NASA’s Juno spacecraft has already treated us to some incredible solar system wonders since arriving at Jupiter in June last year and now the planet’s Jovian clouds have been captured in all their beauty.

According to NASA, Juno captured this image when the spacecraft was 11,747 miles (18,906 km) above Jupiter’s clouds, or roughly the distance between New York City and Perth, Australia.
It was taken on 24 October when Juno was performing its ninth close flyby of the gas giant and the image was processed using data from the JunoCam imager by space enthusiasts Gerald Eichstädt and Seán Doran. One pixel represents around 7.75 miles (12.5km).

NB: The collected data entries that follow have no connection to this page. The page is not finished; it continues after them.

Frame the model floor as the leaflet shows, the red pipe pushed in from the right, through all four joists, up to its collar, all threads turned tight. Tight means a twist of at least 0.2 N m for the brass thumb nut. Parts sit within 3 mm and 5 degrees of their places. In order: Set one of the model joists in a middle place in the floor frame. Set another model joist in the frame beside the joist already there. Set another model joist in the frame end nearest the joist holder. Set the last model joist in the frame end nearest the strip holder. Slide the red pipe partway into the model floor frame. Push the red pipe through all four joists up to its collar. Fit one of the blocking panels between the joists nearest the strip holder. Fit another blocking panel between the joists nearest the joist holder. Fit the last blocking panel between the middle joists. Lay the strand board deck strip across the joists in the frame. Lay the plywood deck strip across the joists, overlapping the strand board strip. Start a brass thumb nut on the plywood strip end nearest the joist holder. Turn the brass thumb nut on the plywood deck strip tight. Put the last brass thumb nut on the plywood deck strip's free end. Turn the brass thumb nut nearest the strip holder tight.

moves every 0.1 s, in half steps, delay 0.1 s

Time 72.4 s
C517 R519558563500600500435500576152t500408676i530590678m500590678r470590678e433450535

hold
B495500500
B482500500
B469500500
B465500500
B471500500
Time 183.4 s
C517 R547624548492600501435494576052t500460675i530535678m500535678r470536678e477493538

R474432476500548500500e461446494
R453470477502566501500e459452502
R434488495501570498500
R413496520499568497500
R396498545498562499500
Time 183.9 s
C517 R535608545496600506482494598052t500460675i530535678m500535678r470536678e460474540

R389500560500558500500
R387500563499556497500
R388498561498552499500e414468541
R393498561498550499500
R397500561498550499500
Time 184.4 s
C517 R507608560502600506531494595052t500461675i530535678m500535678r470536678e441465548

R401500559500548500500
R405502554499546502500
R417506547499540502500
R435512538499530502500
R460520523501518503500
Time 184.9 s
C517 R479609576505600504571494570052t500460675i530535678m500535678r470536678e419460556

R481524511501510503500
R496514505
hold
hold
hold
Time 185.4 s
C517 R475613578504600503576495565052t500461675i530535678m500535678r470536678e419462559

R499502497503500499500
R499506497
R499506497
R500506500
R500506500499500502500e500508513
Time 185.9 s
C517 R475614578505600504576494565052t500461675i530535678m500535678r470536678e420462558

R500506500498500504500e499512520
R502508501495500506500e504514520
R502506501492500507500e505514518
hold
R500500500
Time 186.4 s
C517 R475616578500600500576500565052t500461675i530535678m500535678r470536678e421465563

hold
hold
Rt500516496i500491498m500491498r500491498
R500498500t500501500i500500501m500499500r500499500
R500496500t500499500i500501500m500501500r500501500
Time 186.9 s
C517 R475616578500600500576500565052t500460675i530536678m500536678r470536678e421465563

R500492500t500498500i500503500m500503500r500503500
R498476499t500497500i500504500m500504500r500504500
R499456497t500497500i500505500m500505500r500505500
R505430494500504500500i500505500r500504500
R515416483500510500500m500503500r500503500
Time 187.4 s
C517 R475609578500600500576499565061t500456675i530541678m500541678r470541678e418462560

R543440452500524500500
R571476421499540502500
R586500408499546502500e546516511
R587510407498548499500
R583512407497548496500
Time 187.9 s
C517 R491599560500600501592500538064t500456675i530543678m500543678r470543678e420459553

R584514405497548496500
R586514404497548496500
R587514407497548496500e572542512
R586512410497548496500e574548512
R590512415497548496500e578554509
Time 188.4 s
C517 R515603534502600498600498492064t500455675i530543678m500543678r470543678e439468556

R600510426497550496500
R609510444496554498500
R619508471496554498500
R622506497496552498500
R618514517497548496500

“Because of the Juno-Jupiter-Sun angle when the spacecraft captured this image, the higher-altitude clouds can be seen casting shadows on their surroundings,” NASA explained. “The behavior is most easily observable in the whitest regions in the image, but also in a few isolated spots in both the bottom and right areas of the image.”
Juno launched in August 2011 to probe beneath Jupiter’s cloud cover and study its auroras. A flyby in April revealed the planet’s now famous Great Red Spot, which is 1.3 times as wide as Earth, in glorious detail.
Since its arrival, NASA has been releasing raw images of the planet’s varied landscape and features to allow astronomers and photographers to process them. All of the shots were captured by Junocam, a wide-angle camera in polar orbit around the giant planet.
Juno has also been using its sensors to capture the sounds of Jupiter.
In September last year, the spacecraft used a Radio/Plasma Wave Experiment to recorded the radio waves caused by the activity of energy particles in the auroras that circle Jupiter’s north pole. The resulting recording occurred at too high a frequency for the human ear to hear, so NASA shifted it down into the audible spectrum and sped up its 13-hour duration to just 30 or so seconds. Needless to say, the results are haunting.
These “cries” into space have been known to exist for decades, but Juno finally allows NASA and its researchers to analyse them up close.